As mentioned in a
previous section
, a mathematical function is defined by a its
domain
,
codomain
, and the
assignment relation
. We a call a function a
vector function
or
vector-valued function
if its codomain is a vector. In this section, we will focus on vector functions whose codomains are three-dimensional. For instance, let $\mathbf{r}$ be a vector function mapping $\mathbb{R}$ onto $\mathbb{R}^3$
$$ \mathbf{r}(t) : \mathbb{R}\rightarrow\mathbb{R}^3 $$
given by
$$ \def\ihat{\mathbf{\hat{\mmlToken{mi}[mathvariant="bold"]{ı}}}}
\def\jhat{\mathbf{\hat{\mmlToken{mi}[mathvariant="bold"]{ȷ}}}}
\def\khat{\mathbf{\hat{k}}}
\mathbf{r}(t) = \left\langle\, f(t),g(t),h(t)\,\right\rangle = f(t)\ihat + g(t)\jhat + h(t)\khat $$
Here $f$, $g$, and $h$ are all real-valued functions of one variable (the kind you are used to thinking about). In this usage, we call them
component functions
of $\mathbf{r}$. It is common to use the independent variable $t$ since most application problems depend upon time.
Let
$$ \mathbf{r}(t) = \left\langle\, \sin t,\sqrt{2-t},\ln t\,\right\rangle $$
whose component functions are
$$ f(t) = \sin t\qquad\qquad g(t) = \sqrt{2-t} \qquad\qquad h(t) = \ln t $$
The domain is not explicitly given for this function but, as is typical, we assume that the domain is as large as possible by examining the component functions. The component function $f$ is defined for all $t$, $g$ is defined for all $t\leq 2$, and $h$ is defined for all $t\gt 0$. By taking the intersection of all three of these component function domains, the domain of $\mathbf{r}$ is $(0,2]$.

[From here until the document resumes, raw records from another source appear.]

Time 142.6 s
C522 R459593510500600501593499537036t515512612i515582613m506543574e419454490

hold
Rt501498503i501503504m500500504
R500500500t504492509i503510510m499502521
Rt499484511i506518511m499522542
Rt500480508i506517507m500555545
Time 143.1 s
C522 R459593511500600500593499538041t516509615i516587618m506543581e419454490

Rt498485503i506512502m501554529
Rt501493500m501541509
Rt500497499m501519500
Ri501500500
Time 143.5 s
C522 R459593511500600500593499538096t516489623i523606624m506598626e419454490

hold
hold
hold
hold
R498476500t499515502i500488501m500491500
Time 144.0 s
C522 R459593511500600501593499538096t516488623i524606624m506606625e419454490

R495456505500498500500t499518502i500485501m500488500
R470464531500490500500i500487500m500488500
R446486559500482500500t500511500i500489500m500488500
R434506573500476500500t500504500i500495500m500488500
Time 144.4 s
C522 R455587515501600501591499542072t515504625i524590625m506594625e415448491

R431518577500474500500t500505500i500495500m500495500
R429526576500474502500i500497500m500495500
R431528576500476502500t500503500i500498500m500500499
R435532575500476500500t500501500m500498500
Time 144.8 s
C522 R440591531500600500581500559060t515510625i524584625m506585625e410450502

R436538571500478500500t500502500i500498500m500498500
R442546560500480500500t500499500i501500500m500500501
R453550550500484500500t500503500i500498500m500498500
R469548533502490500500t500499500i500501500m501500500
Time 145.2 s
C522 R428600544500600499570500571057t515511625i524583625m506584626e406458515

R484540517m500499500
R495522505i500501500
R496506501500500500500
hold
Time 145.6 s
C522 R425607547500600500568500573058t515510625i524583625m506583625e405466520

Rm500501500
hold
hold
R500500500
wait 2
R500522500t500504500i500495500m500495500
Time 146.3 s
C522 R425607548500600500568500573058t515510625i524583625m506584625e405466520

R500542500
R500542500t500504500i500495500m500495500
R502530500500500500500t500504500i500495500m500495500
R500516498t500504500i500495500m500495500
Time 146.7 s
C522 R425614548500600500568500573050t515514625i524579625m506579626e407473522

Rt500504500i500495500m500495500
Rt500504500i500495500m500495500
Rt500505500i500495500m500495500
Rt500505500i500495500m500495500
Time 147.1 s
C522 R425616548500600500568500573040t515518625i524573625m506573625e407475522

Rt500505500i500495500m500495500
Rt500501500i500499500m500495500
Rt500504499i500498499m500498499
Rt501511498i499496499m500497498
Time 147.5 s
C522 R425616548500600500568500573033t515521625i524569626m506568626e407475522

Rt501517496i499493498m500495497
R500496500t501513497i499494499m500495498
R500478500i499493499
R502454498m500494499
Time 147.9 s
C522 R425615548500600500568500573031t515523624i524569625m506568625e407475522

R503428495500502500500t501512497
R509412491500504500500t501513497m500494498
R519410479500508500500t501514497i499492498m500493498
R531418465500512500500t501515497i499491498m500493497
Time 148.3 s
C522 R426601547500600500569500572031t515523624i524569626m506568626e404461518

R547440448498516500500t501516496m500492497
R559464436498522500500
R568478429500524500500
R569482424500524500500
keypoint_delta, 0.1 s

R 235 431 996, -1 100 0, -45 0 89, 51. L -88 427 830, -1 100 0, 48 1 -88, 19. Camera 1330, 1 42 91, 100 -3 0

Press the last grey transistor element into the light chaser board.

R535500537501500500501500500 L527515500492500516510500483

Any discussion of calculus requires the notion of a limit, and since our goal is to discuss vector calculus we have to understand limits in the context of vector functions. We can understand them in two ways. First, the $\epsilon$-$\delta$ definition of a limit
Definition of a Limit ¶
We say that
$$ \lim_{t\rightarrow t_0} \mathbf{r}(t) = \mathbf{L} $$
if and only if for each $\epsilon\gt 0$ there is a $\delta\gt 0$ such that $0\lt |t - t_0|\lt \delta$ implies that $|\mathbf{r}(t) - \mathbf{L}| \lt\epsilon$.
This definition is just a vector function extension of the familiar version for one-dimensional functions. The only difference is that instead of $\epsilon$ giving an interval for the outputs, it defines an "$\epsilon$ ball" that the limit must end up in to exist.
More practically, we can also use a component-wise limit for vector functions of a single input variable.
Definition of a Limit (Alternative) ¶
Let $\mathbf{r}(t) = \left\langle\, f(t),g(t),h(t)\,\right\rangle$, then
$$ \lim_{t\rightarrow t_0} \mathbf{r}(t) = \left\langle\, \lim_{t\rightarrow t_0} f(t),\, \lim_{t\rightarrow t_0} g(t)\,, \lim_{t\rightarrow t_0} h(t)\,\right\rangle $$
if the limits of each component $f$, $g$, and $h$ all exist.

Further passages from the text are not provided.